For running on clusters, you can run the first step of read2tree such that folders 01, 02 and 03 are computed (this allows for mapping). This can be done using the '--reference' option. Since read2tree re-orders the OGs into the included species, it is possible to split the mapping step per species using multiple threads for the mapper. For this the '--single_mapping' option is available.

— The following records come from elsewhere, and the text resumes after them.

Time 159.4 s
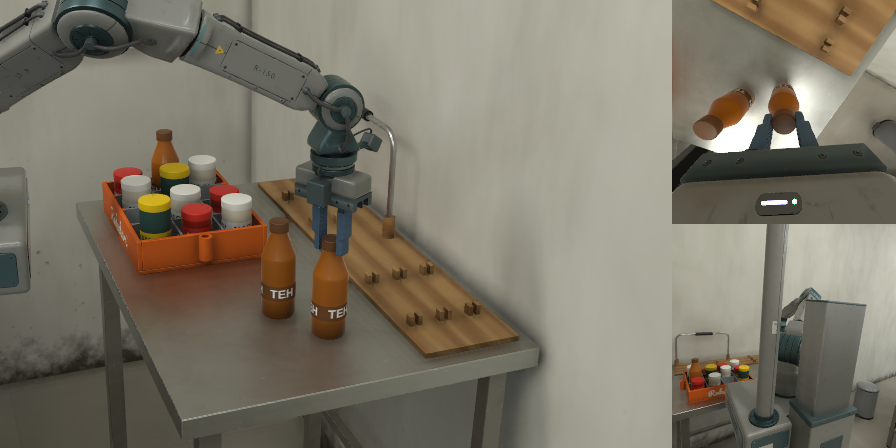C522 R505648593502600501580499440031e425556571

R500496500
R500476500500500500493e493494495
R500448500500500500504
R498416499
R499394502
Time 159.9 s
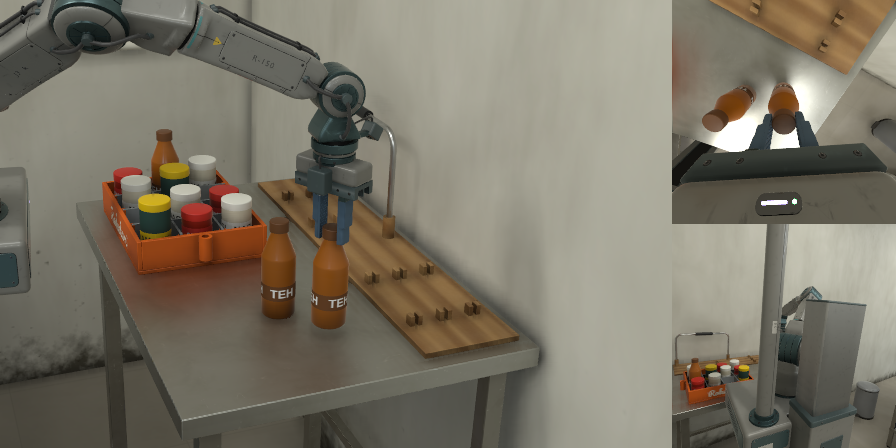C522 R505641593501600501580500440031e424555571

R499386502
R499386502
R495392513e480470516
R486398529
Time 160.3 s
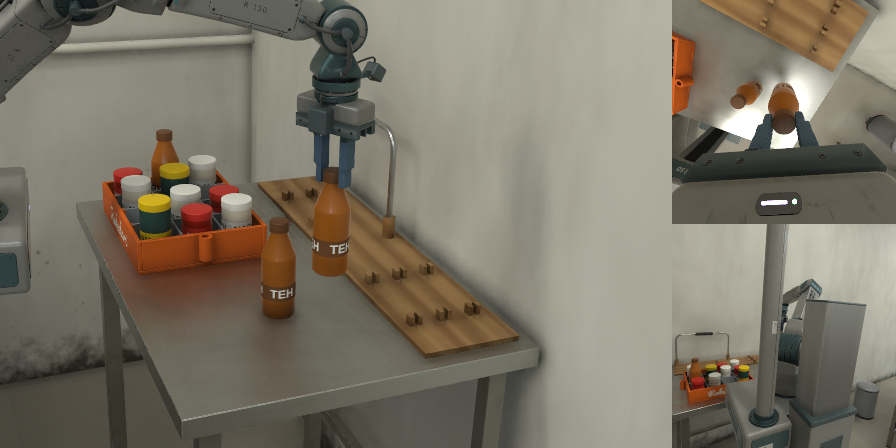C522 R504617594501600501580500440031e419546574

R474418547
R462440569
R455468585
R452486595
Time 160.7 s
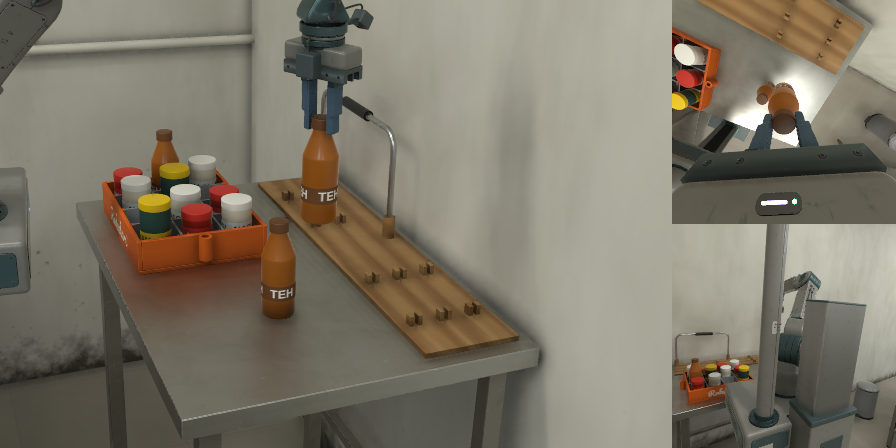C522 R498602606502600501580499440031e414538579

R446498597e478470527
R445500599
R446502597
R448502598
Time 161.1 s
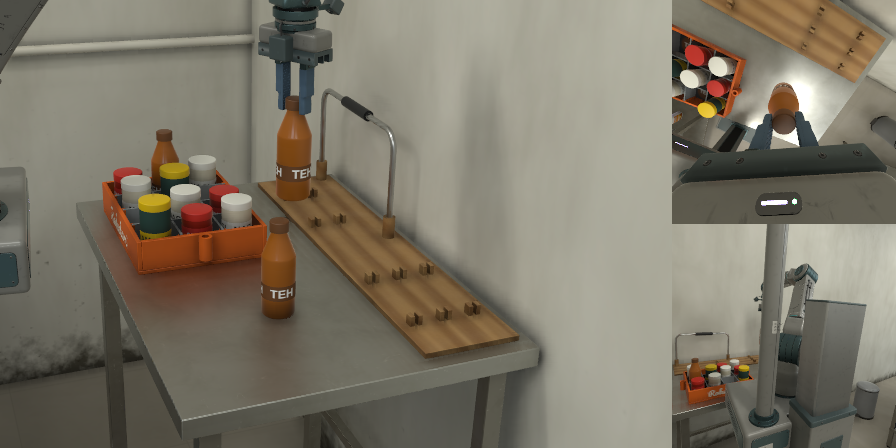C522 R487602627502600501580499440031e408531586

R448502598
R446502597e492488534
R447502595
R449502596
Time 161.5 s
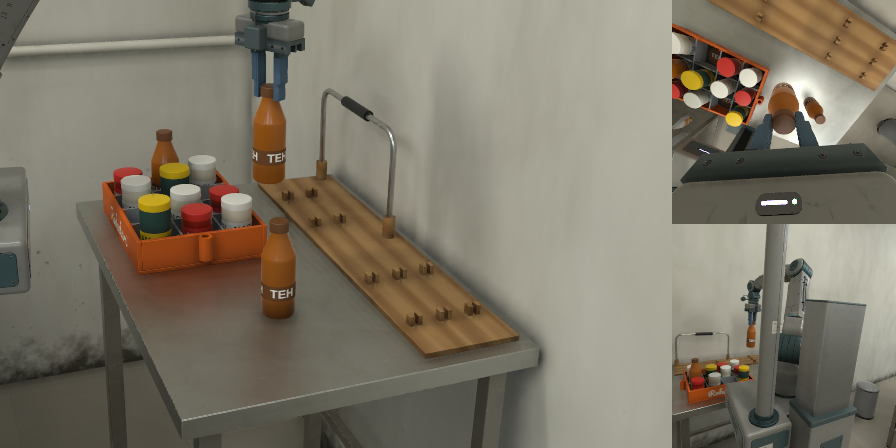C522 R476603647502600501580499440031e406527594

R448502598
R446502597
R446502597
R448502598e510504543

Hint: As read2tree exploits the progress package, the user can benefit from continuing unfinished runs. However, if you want to conduct a new analysis with different inputs, you need to remove output of previous runs or change the output_path.

Details of arguments

To see the details of arguments, please take look at our wiki page

Possible issues

Installing on MAC sometimes drops this error:

raise ValueError, 'unknown locale: %s' % localename
ValueError: unknown locale: UTF-8

This can be mitigated using:

export LC_ALL=en_US.UTF-8
export LANG=en_US.UTF-8

Change log

  • version 0.1.5:

    • fix issue with UnknownSeq being removed in Biopython>1.80
    • removing unused modeltester wrappers
  • version 0.1.4:

    • allow reference folders not named marker_genes (#12)
    • update environment.yml file to contain all dependencies (#16)
    • documentation improvements
    • CI/CD pipeline
  • version 0.1.3:

    • improvements of documentation
    • adding support for docker
    • small bugfixes
  • version 0.1.2: packaging

  • version 0.1.0: Adding covid analysis

  • version 0.0: Initial work

Authors

The authors would like to thank Alex Warwick for help how to initiate such a package.

License

This project is licensed under the MIT License.